10. The Indiana Jones Ride – and Patti LaBelle

“The Indiana Jones ride is its own star! Patti LaBelle will just have to accept that.” – an ad executive, probably

9. Janet Jackson and Justin Timberlake

Not so much a bad performance as a bad call on how the public will handle brief nudity.

8. Gloria Estefan, Stevie Wonder, Big Bad Voodoo Daddy

Because when you can’t get the Brian Setzer Orchestra, you get the next best thing. (Gloria Estefan.)

7. Elvis Presto

Presto, changeo, Elvis is still dead, and all of the viewers wishes they were.

6. Christina Aguilera, Enrique Iglesias, Phil Collins and Edward James Olmos

The original Team Edward.

5. Prince, the rain, and the accidental phallic symbol

There is a “I just want your kiss” joke to be made here, and we are not about to make it.

4. Shania Twain

Man, those men at the Super Bowl (say they) did not feel like women.

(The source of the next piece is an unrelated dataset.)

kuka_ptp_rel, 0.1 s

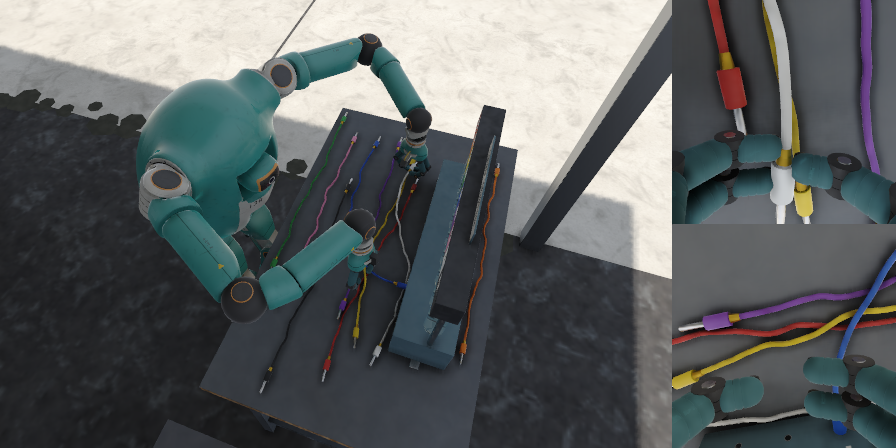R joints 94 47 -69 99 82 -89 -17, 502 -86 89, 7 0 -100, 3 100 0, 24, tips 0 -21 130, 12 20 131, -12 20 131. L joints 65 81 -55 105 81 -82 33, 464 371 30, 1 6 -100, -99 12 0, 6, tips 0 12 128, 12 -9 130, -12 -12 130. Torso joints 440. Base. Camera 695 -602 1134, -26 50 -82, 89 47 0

3. New Kids On the Block and Disney

Dedicated to those fighting in the Gulf War. Because we can’t make that stuff up.

2. Nelly, Aerosmith N*Sync

Here’s hoping nobody closed their eyes, fell asleep or said BYE BYE BYE because it was hot in thurr.

1. Black Eyed Peas

They had a feeling. They performed anyway.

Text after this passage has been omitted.